I was beginning to wonder if my time was worth $35.11 a pop, if I had to go through this sort of thing every time I went to the mine-salters. But, having been retired for nearly five years and having little or nothing else to do with my time, I decided that I should continue my efforts, notwithstanding the accumulating billable hours. So, taking "Firmenansy's" recommendation, I proceeded to call the Patient Services Department to provide the appropriate information that would keep everyone happy.

"Wad jouse want?" said a voice that sounded like it would be wielding the afore-mentioned magnet.

"I'm calling about my bill.... "

"Pay up or die!"

"But I don't think that I owe what you say I do. You see... "

"We don haf ta need to 'see' nuttin' here, but the color of yer dough. Pay up or die!"

"But DMBA said that the bill was not submitted corr...... "

"We ain't da billin' d'partmn'. We do da collect'n. But I kin translate ya..."

"What? Translate?"

"No... dats not it... translate..., transpose..., transfigure..., transmogrify.... "

"Transfer?"

"Ya! Dats it! Ken youse hold?"

I held... on for dear life. Finally, the voice of the unflappable "Queenie" (not her real name, but close enough as to make no never-mind) came on the line.

"Yes, Mr. Beeblebrox, what can I do for you?"

I explained everything that I had discussed with Big G, Big F, and BIG-BIG, again trying to make sense out of what had happened in the billing. I commented on the various billing codes and what DMBA had said about them. I then asked if there was anything she could do for me as far as the Patient Services Department was concerned.

"Oh yes. I am just now taking that account away from BIG-BIG. You won't be hearing from him again unless you say something unflattering about me in your next blog." (Note that I have been the quintessence of decorum in this matter.) She continued, "You wouldn't mind if I had a chat with DMBA myself, just to be sure that I have all of the right information?"

"No, not at all. Please do!"

I hung up the phone hoping for the best. About thirty minutes later, I received a return phone call from "Queenie" informing me that I would not have to pay the $35.11 per phlebotomy; that had been a problem with DMBA's computer, a problem that apparently BIG-BIG was able to help them with in some way.

"Now, Zaphod, you owe me one."

"Yes, I do. What do you recommend?"

"Could you cut down on the Barq's a little? Say, down to only eight or nine cans each time you come?"

"I think that I could maybe attempt to try to convince myself that perhaps or maybe that Sprite would do."

"No, Beeblebrox! Eight or nine cans period. And only ten or twelve packages of Lorna Doones. You're killing us over here. Its either that or you are going to have to cough up the $35.11."

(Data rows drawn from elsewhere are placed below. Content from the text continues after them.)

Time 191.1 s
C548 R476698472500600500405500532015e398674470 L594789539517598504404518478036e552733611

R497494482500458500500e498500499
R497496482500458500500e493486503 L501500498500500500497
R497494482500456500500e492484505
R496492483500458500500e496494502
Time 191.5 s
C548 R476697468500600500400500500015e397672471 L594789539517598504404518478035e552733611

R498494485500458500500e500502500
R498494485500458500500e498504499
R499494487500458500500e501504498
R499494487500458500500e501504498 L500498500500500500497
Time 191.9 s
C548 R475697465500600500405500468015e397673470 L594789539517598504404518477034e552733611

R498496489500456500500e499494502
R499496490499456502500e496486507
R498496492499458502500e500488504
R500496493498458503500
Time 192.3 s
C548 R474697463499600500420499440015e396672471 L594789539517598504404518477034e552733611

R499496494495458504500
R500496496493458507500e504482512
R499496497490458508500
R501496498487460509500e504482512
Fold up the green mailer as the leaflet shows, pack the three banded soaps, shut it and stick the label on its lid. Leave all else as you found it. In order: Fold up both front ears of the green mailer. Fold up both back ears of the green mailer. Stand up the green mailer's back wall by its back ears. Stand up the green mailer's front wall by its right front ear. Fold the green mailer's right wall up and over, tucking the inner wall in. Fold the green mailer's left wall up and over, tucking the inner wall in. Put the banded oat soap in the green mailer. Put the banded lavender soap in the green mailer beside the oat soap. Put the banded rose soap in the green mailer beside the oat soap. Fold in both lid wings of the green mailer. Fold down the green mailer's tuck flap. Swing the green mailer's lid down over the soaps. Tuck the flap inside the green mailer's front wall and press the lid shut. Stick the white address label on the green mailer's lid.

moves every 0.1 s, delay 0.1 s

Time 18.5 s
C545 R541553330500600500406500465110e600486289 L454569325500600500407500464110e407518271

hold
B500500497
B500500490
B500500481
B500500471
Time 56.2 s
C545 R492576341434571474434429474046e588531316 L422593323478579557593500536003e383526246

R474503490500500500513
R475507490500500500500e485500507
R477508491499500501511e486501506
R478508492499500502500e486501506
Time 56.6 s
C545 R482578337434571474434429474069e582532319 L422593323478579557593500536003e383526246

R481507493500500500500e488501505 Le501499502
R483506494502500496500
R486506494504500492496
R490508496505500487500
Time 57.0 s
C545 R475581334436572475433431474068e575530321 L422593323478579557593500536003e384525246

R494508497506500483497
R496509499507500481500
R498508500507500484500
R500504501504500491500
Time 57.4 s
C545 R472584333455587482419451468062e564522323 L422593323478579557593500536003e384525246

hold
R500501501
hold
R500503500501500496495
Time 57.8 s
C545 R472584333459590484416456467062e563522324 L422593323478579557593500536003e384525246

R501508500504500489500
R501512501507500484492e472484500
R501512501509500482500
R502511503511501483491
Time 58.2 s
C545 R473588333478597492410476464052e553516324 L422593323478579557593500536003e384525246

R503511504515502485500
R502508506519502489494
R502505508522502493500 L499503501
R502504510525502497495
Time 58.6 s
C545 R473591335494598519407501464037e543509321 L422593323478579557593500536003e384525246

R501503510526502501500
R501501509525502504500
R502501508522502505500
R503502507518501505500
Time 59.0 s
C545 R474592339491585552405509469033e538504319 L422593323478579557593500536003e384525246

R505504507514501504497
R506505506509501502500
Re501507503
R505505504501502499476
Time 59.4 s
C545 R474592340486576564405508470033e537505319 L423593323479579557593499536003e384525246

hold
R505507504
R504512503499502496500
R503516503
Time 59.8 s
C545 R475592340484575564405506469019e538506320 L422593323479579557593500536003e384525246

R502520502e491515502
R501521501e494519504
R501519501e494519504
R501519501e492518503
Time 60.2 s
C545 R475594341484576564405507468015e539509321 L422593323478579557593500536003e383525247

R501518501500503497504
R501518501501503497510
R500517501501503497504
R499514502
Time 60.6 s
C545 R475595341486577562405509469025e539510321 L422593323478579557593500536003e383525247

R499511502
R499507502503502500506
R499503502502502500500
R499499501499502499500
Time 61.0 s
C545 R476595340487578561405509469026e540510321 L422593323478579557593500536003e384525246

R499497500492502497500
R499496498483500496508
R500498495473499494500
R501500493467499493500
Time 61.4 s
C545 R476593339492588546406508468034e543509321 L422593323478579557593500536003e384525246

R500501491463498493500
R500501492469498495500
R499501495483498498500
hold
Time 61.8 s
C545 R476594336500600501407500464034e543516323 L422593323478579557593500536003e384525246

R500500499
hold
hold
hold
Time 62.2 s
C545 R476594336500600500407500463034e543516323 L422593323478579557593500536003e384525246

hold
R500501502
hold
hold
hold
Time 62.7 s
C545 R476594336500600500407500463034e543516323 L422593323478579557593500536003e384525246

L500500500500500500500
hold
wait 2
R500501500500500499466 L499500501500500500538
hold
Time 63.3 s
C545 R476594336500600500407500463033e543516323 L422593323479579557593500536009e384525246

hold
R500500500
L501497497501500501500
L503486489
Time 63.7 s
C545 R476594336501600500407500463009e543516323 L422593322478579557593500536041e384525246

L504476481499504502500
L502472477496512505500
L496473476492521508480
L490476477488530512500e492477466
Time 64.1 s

It is clear that I am going to have to stop at Carl's Jr. on my way home next month.

5 comments:

Anonymous said...

LOL! That thug reminded me of Robert Asprin's "Myth Adventures" mob. :)
"Yous want me to squeeze him a little, boss?"

Rebecca's Oasis said...

sounds familiar to me. It takes forever to get billing mix ups taken care of.

Jen said...

It reminds me of the cable copmany. I've had to talk to them 3 or 4 times now with billing errors and the like. I think they all belong to the same union.

Trillium said...

Alas, it is but a mere symptom of the alarming decline in just about all things admirable these days. :(

DebbieLou said...

It's all red tape to save them money. Most people give up and pay the money themselves rather than deal with all the caios. I've found on more than one occation that the moment I get a supervisor on the phone, the whole matter is solved 1000 times faster. It's amazing!